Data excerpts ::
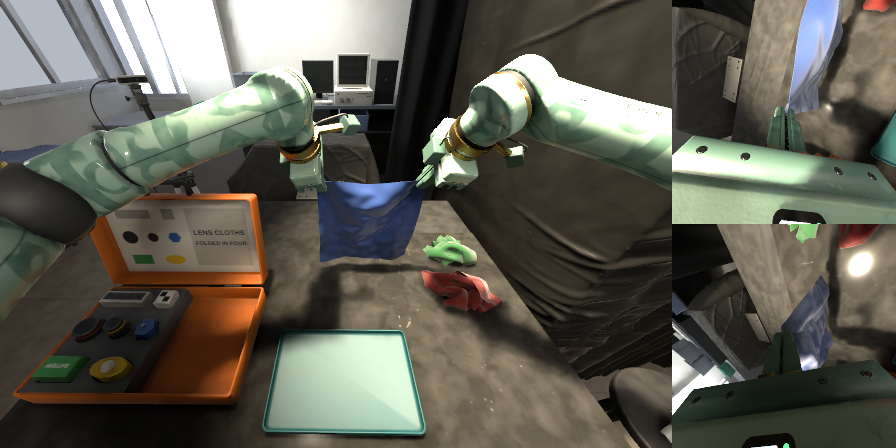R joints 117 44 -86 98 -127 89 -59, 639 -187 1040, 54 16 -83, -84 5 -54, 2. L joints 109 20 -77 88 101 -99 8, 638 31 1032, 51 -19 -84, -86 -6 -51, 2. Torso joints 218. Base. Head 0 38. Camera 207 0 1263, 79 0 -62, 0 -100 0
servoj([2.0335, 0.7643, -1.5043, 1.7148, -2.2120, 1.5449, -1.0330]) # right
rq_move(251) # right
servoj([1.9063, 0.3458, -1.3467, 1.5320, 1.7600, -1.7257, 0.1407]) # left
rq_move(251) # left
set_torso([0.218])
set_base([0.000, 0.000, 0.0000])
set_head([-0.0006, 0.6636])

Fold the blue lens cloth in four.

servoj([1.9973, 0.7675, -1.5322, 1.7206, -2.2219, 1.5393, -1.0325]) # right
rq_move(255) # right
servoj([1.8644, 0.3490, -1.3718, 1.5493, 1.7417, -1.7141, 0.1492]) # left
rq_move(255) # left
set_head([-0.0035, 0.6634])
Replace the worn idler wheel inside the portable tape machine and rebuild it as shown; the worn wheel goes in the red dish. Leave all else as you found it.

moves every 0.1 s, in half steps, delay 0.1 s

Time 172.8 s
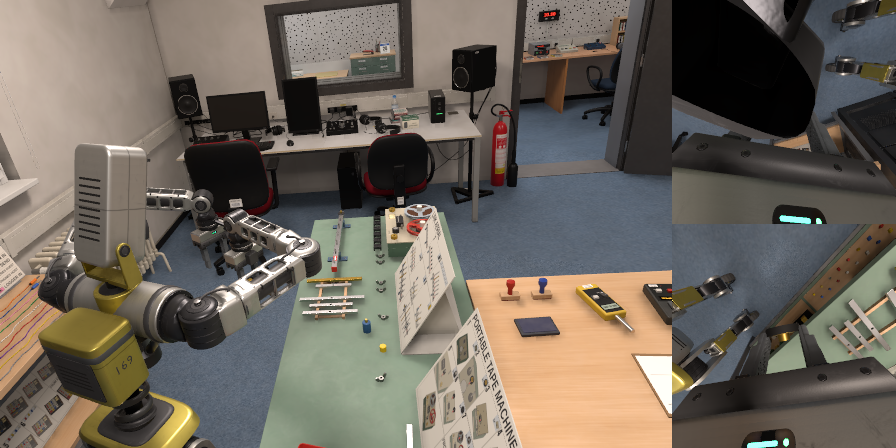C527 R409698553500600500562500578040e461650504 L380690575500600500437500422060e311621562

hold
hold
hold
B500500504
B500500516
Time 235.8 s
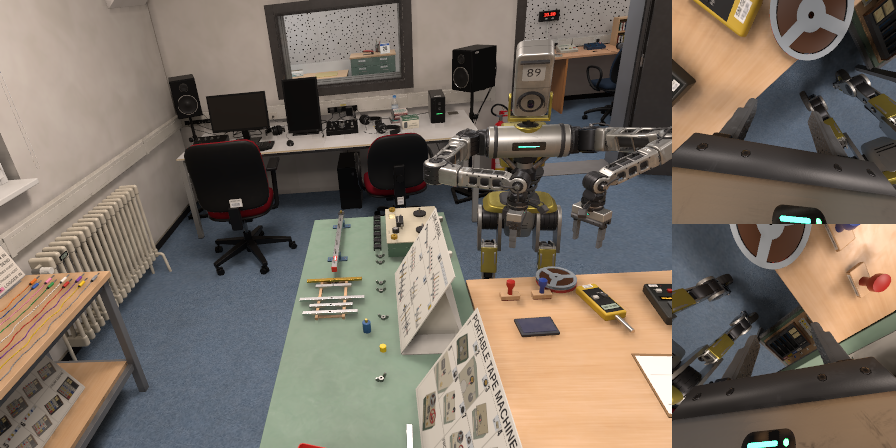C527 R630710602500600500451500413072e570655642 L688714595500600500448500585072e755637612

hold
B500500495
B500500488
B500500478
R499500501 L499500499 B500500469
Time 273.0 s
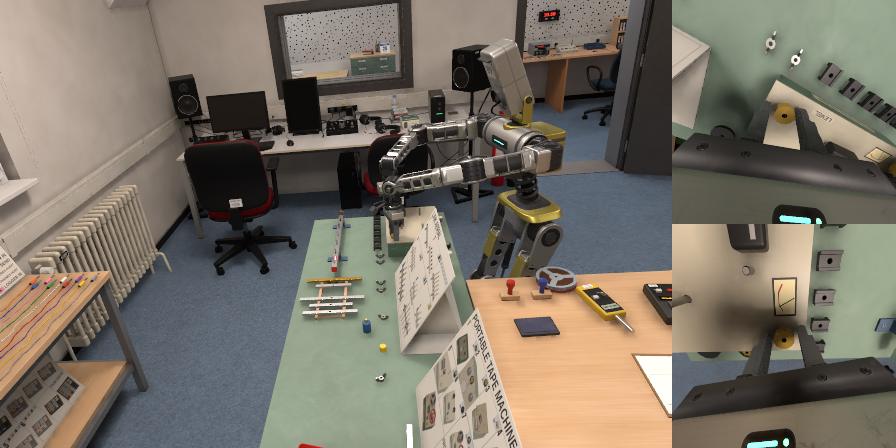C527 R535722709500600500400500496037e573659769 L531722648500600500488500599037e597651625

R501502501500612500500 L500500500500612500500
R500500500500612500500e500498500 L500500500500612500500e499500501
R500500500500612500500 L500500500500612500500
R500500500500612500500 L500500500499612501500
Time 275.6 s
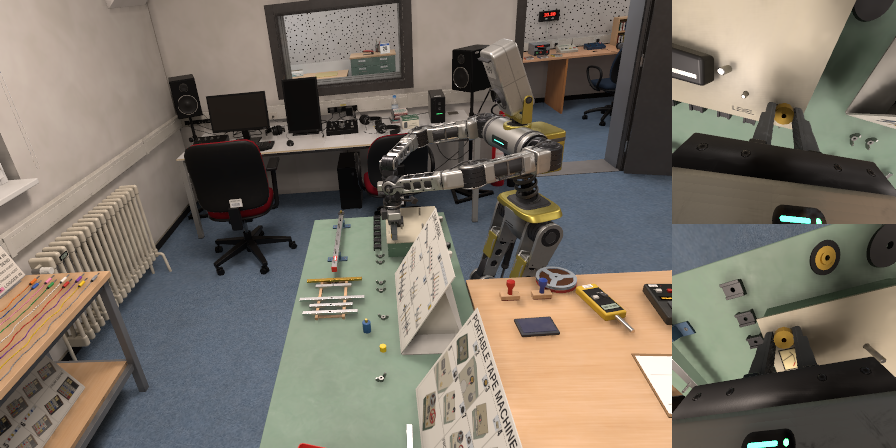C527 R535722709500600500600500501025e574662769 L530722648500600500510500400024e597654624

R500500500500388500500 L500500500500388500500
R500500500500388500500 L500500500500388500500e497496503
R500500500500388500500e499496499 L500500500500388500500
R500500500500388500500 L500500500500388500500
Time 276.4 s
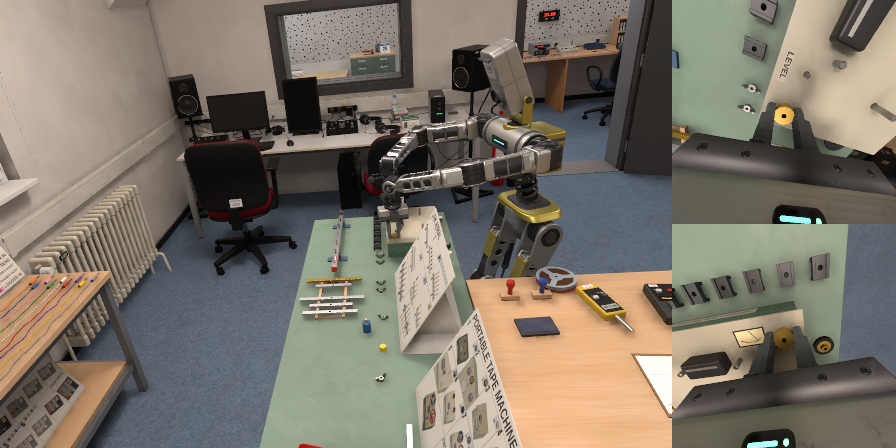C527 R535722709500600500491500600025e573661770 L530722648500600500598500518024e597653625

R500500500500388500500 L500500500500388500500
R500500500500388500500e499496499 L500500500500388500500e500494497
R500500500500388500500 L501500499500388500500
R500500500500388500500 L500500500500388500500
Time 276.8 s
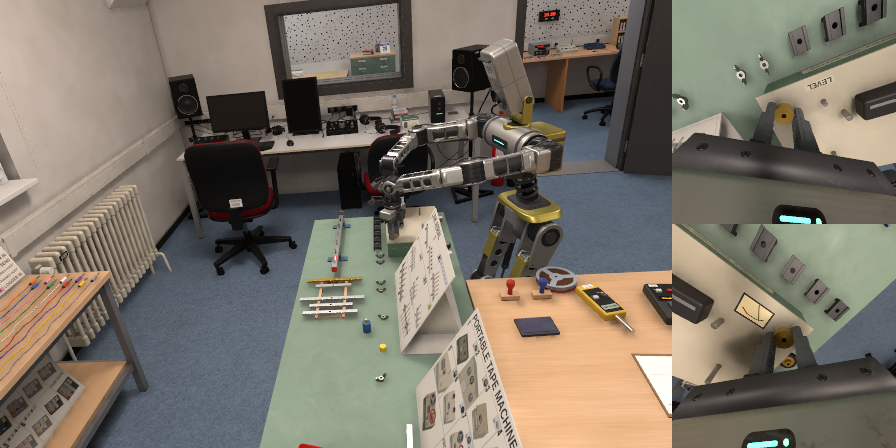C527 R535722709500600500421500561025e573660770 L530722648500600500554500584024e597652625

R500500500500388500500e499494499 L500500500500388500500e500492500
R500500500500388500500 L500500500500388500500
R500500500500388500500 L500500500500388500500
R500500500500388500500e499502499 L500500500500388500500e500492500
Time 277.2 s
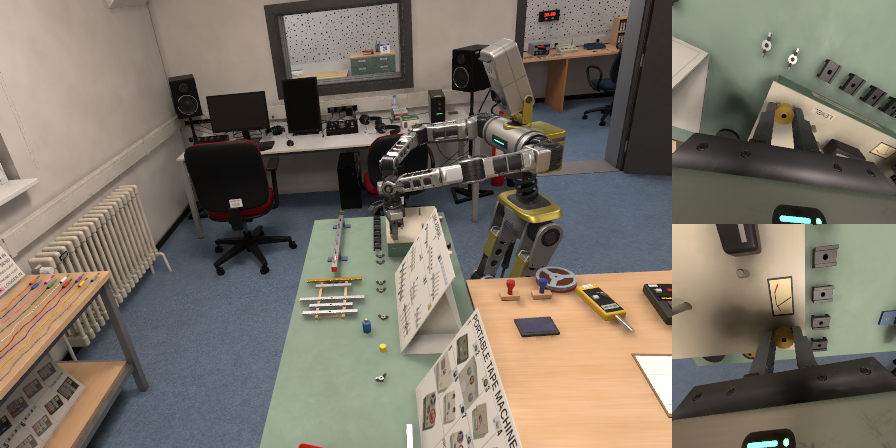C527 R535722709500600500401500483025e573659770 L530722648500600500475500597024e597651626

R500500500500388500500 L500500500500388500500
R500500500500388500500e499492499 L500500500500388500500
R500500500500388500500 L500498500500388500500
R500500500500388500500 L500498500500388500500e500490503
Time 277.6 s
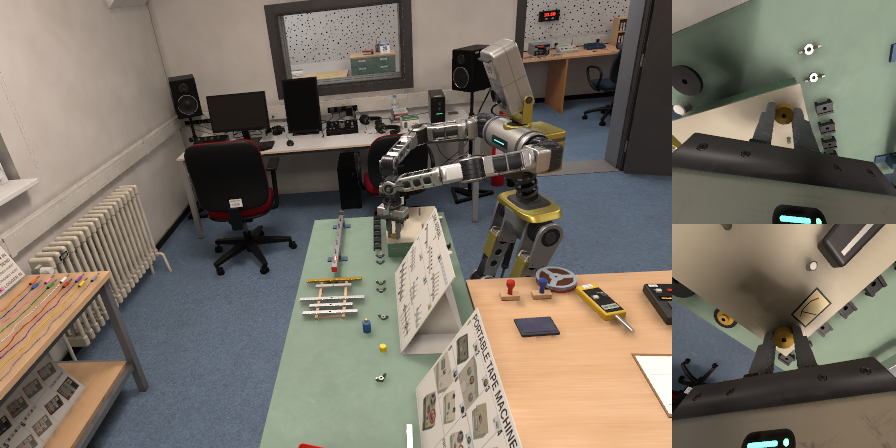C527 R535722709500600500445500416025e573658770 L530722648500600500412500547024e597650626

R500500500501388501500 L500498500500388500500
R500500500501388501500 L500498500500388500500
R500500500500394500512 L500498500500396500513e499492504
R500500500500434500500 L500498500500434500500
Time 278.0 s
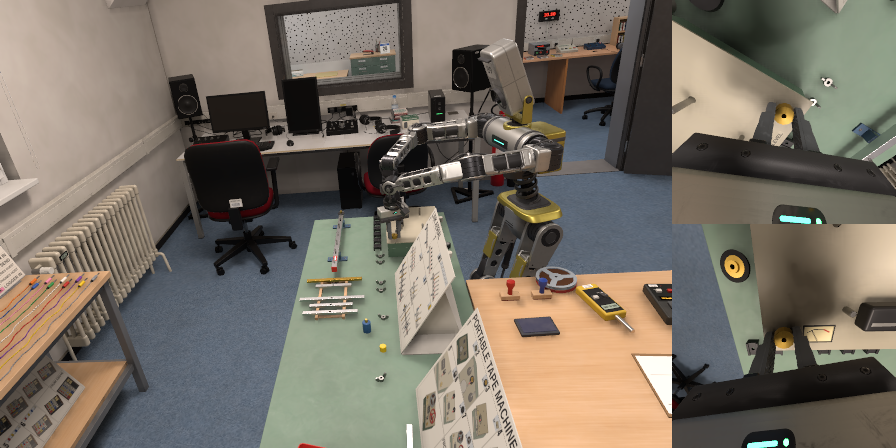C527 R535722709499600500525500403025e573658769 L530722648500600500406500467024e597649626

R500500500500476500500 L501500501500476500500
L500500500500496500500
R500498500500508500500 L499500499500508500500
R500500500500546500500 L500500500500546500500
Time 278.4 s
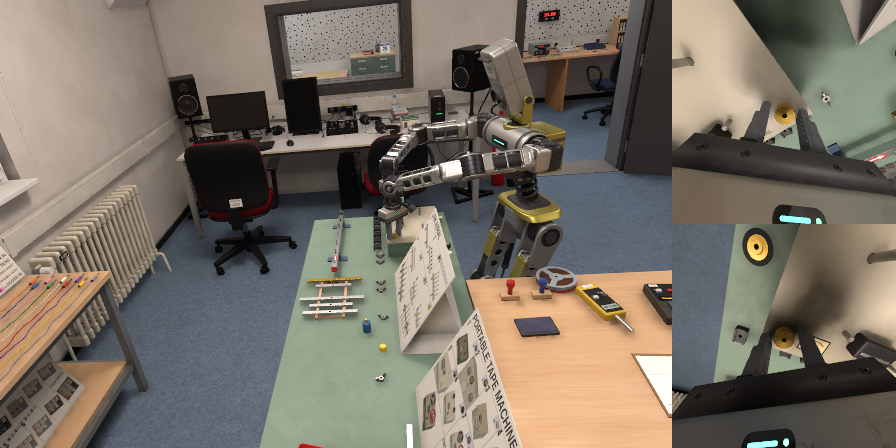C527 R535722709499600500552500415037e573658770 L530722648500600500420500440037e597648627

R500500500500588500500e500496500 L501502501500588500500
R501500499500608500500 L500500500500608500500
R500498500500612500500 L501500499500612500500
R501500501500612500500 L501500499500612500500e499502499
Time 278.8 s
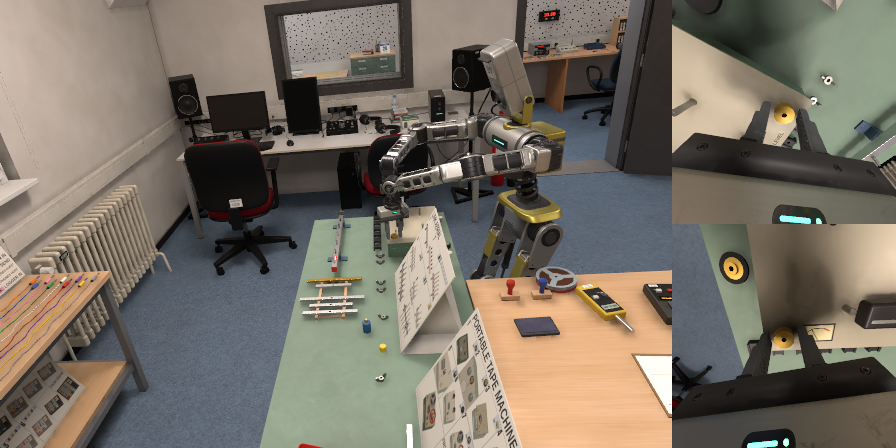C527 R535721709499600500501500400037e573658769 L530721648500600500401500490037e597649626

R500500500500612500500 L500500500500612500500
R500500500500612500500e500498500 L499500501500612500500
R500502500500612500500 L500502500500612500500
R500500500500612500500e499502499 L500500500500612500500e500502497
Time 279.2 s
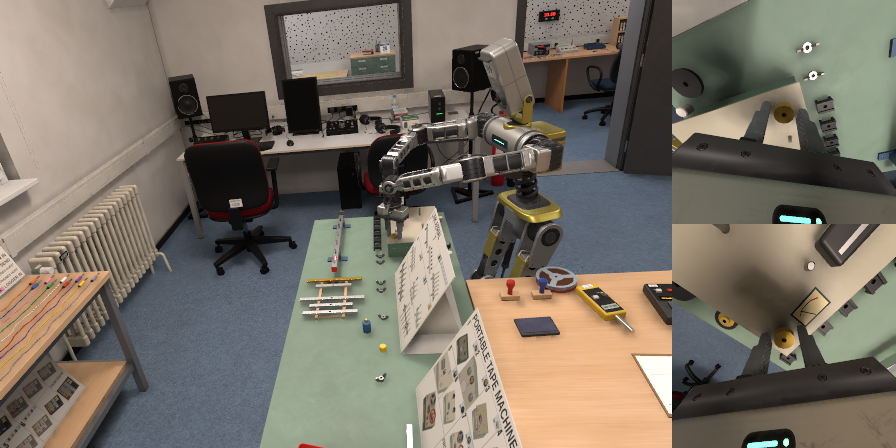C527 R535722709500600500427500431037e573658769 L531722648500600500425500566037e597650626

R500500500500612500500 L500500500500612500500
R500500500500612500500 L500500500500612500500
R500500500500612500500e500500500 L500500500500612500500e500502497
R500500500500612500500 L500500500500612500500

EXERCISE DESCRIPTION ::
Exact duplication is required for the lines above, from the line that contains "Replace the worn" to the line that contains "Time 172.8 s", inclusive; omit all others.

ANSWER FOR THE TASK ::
Replace the worn idler wheel inside the portable tape machine and rebuild it as shown; the worn wheel goes in the red dish. Leave all else as you found it.

moves every 0.1 s, in half steps, delay 0.1 s

Time 172.8 s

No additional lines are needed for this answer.